Sat Aug 8 16:43:39 PDT 2009

On Aug 8, 2009, at 1:55 PM, Daniel Dunbar wrote:
>> +typedef std::pair<std::string, std::string> StringPair;
>
> Not that it matters, but at least in the context of this functionality
> I think this can use a StringRef; it always deals with substrings of
> the existing strings, right?

Sure, but it is actually more natural to express it without sub  
strings.  The code just uses pointers to the entries in the original  
array, it doesn't do string slicing and dicing.

>> +  for (unsigned i = 0, e = Matches.size(); i != e; ++i)
>> +    MatchesByLetter[Matches[i]->first[CharNo]].push_back(Matches 
>> [i]);
>> +
>> +
>> +  // If we have exactly one bucket to match, see how many  
>> characters are common
>> +  // across the whole set and match all of them at once.
>> +  // length, just verify the rest of it with one if.
>
> Edito.

Fixed.

> I think another similar simple optimization which can be done is to
> match common suffixes. See the code that gets generated for "st(0)",
> "st(1)", etc.

Ah, that could be interesting, match from both ends! :)

>> +/// EmitStringMatcher - Given a list of strings and code to  
>> execute when they
>> +/// match, output a simple switch tree to classify the input  
>> string.  If a
>> +/// match is found, the code in Vals[i].second is executed.  This  
>> code should do
>> +/// a return to avoid falling through.  If nothing matches,  
>> execution falls
>> +/// through.  StrVariableName is the name of teh variable to test.
>
> IMHO, we should just implement this as a (string -> unsigned) matcher.
> Thats very frequently the use case, and when it isn't you aren't
> necessarily worse off by using it as (string -> unsigned -> my generic
> code), and you end up with more readable code (instead of intertwining
> the generic actions with the matching code).
>
> This lets the matcher implement assorted fun optimizations, like:
>
> 1. { "0" -> a + b*0, "1" -> n + b*1, ... "9" -> n + b*9} to { "[0-9]"
> -> a + (char - '0') * b}.
>
> 2. { "foo" -> 1, "bar" -> 1, "baz" -> 1, etc -> 0 } into a hash match.

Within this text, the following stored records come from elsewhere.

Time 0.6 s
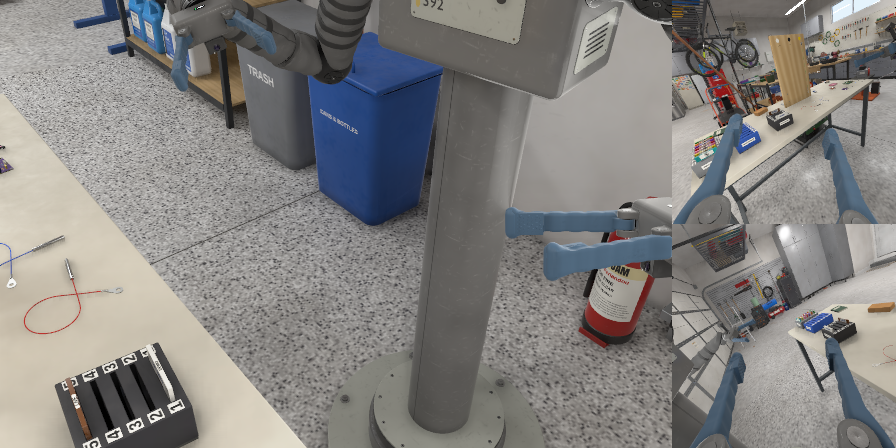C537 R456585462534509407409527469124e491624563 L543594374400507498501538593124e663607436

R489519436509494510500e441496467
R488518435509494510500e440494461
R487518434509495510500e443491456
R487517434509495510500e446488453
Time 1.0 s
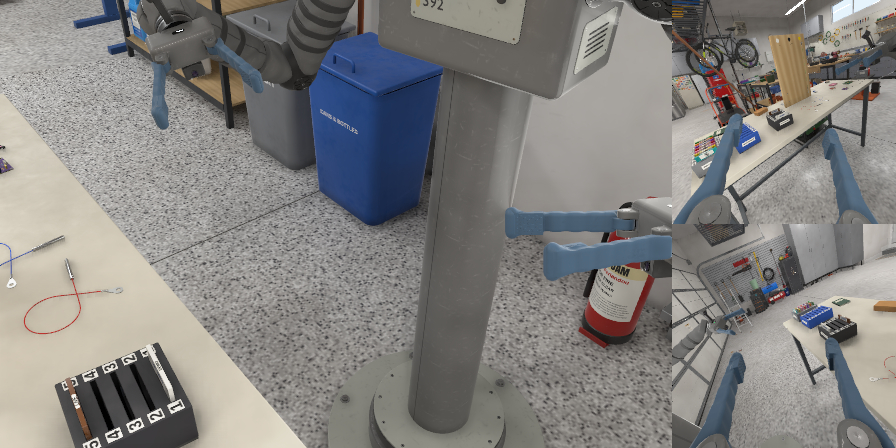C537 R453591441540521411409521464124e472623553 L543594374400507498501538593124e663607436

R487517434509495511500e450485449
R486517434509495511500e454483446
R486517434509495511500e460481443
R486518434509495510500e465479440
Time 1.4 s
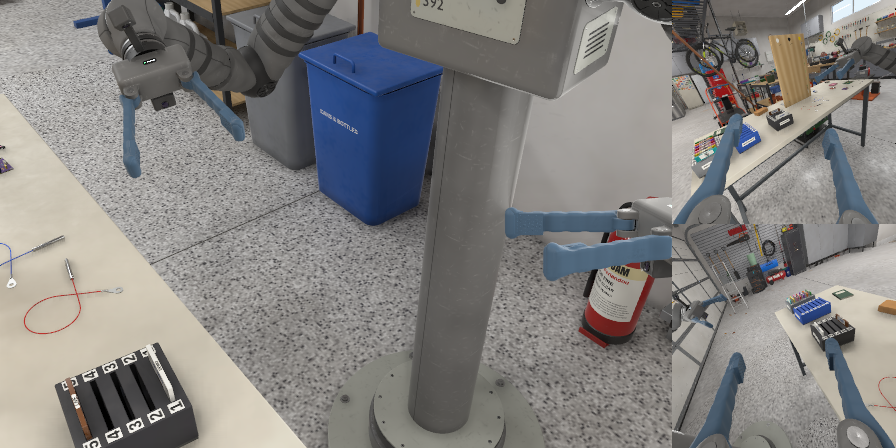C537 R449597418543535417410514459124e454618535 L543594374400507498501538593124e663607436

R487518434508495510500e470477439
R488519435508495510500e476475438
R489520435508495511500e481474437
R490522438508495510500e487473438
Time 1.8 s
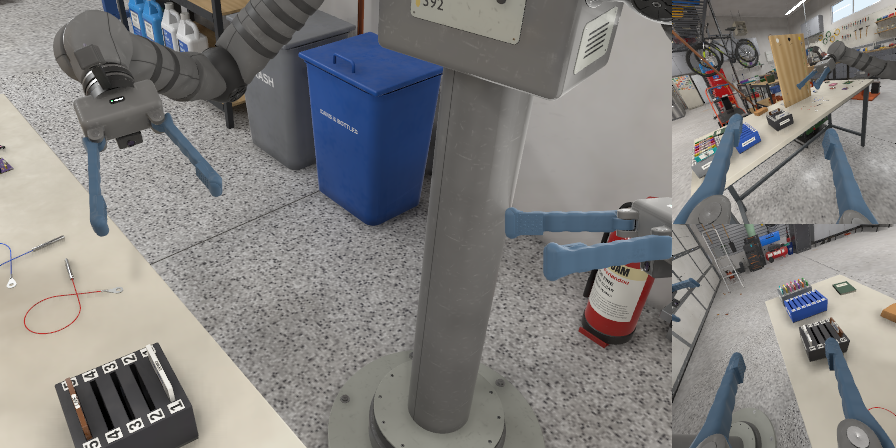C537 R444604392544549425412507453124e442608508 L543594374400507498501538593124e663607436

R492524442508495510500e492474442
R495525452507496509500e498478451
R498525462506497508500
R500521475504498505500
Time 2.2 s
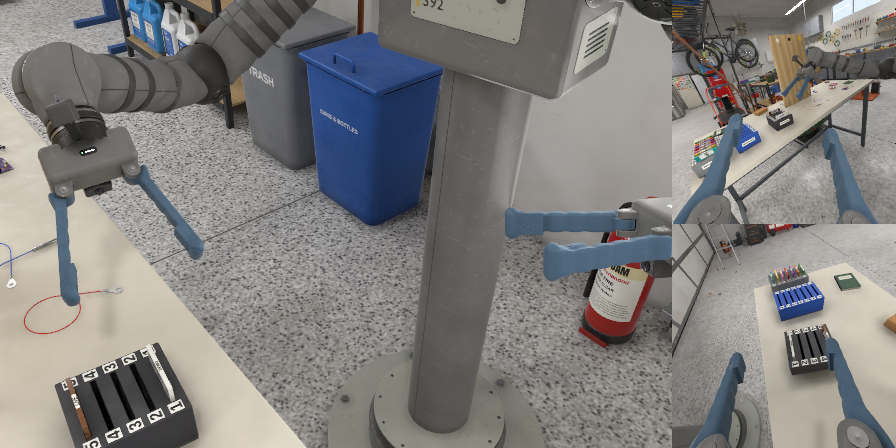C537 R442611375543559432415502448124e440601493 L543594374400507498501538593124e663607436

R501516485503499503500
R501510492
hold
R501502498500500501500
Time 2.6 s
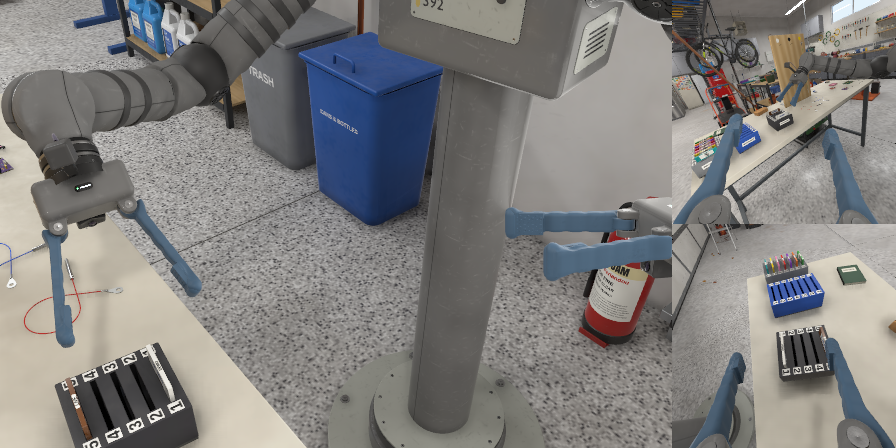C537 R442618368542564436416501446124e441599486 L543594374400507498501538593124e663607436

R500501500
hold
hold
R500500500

I'd rather just make it generic and implement those optimizations in  
the code generator as we discussed on IRC, but I really don't care  
that much.  I don't see a big reason to implement these in tblgen.  If  
you're going to implement them, it would make more sense to do them in  
one place that is used for all switches.

-Chris